- 発行日 :
- 自治体名 : 大分県竹田市
- 広報紙名 : 広報たけた 2025年12月 NO.249
■軍艦比叡のマスト(広瀬神社)
広瀬武夫(ひろせたけお)海軍中佐は、明治元(1868)年5月27日、現在の竹田市茶屋ノ辻に岡藩士広瀬重武(ひろせしげたけ)の次男として生まれた。
明治18(1885)年、海軍兵学校に入学。卒業後の明治22(1889)年、練習艦比叡(初代)に乗り組み遠洋航海に出かけた。その後、ロシア駐在武官などを経て、日露戦争時には戦艦朝日の水雷長として従軍。明治37(1904)年3月27日、第2次旅順港閉塞作戦にて戦死。昭和10(1935)年には、広瀬中佐を主祭神として広瀬神社が創建された。

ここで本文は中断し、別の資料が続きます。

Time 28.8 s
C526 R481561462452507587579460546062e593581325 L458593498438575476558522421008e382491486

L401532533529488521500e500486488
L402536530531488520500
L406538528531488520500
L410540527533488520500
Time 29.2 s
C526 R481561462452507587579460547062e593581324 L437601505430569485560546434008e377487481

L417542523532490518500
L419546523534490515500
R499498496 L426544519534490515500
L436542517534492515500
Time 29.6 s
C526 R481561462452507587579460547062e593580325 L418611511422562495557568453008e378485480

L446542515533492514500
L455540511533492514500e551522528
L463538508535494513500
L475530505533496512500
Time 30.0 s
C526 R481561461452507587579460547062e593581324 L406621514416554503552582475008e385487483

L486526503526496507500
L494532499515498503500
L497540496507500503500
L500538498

さて、かつて広瀬神社のシンボルでもあったマストは2代目比叡のものである。大正3(1914)年に竣工。2度の大改装を経て、第2次大戦には高速戦艦として活躍した武勲艦で昭和17(1942)年11月、第3次ソロモン海戦で米艦隊と交戦の末、沈没。平成31(2019)年、米調査チームにより水深985メートルの南溟(なんめい)に沈む姿が確認された。
広瀬神社のマストは、広瀬中佐と比叡の縁により昭和12(1937)年に第2次改装に伴うマストの取り替えの際、海軍より下付された。当時のマストは、帆柱としての役割は終えていたが、高さを活かして航海灯や信号旗等のためにまだ使われていた。杣谷に面する岩上に設置されていたが、老朽化のため平成20(2008)年に解体。現在では台座と鎖のみ残っている。
広瀬武夫記念館に保存されている広瀬中佐の乗艦だった戦艦朝日のカッター前の丸木は、マスト本体の一部であり、ワイヤーや金具類もともに移された。